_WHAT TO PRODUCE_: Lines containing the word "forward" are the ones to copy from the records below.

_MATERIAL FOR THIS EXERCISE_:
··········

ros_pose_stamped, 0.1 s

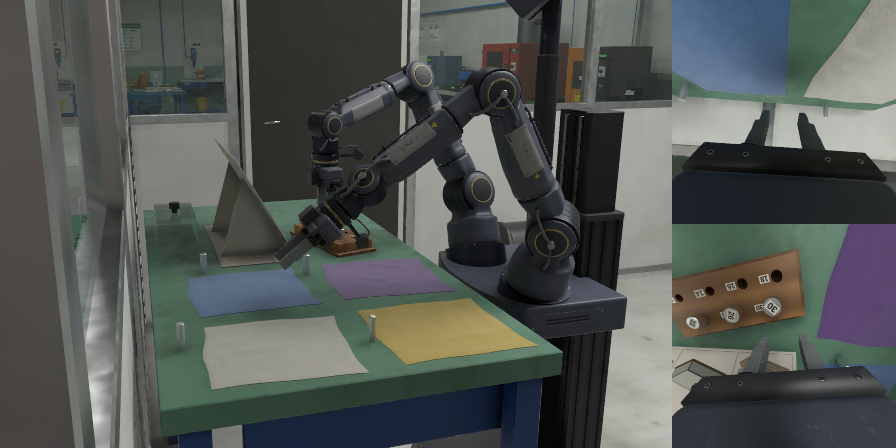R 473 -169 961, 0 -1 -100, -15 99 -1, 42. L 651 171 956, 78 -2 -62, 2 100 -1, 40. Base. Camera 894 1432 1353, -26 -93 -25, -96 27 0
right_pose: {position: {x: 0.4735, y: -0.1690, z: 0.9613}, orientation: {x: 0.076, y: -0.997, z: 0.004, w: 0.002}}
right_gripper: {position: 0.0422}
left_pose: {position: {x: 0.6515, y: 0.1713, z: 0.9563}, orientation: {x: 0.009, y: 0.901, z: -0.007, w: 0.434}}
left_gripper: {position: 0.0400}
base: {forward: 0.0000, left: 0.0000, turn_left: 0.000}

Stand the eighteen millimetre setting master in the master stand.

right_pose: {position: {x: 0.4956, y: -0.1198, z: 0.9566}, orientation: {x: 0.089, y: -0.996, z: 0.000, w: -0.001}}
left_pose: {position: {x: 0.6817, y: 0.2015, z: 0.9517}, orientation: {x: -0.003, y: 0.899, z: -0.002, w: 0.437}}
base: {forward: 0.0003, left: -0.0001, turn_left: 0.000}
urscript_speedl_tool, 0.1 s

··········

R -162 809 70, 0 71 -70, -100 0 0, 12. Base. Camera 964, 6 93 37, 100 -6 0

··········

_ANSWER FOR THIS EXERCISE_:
base: {forward: 0.0000, left: 0.0000, turn_left: 0.000}
base: {forward: 0.0003, left: -0.0001, turn_left: 0.000}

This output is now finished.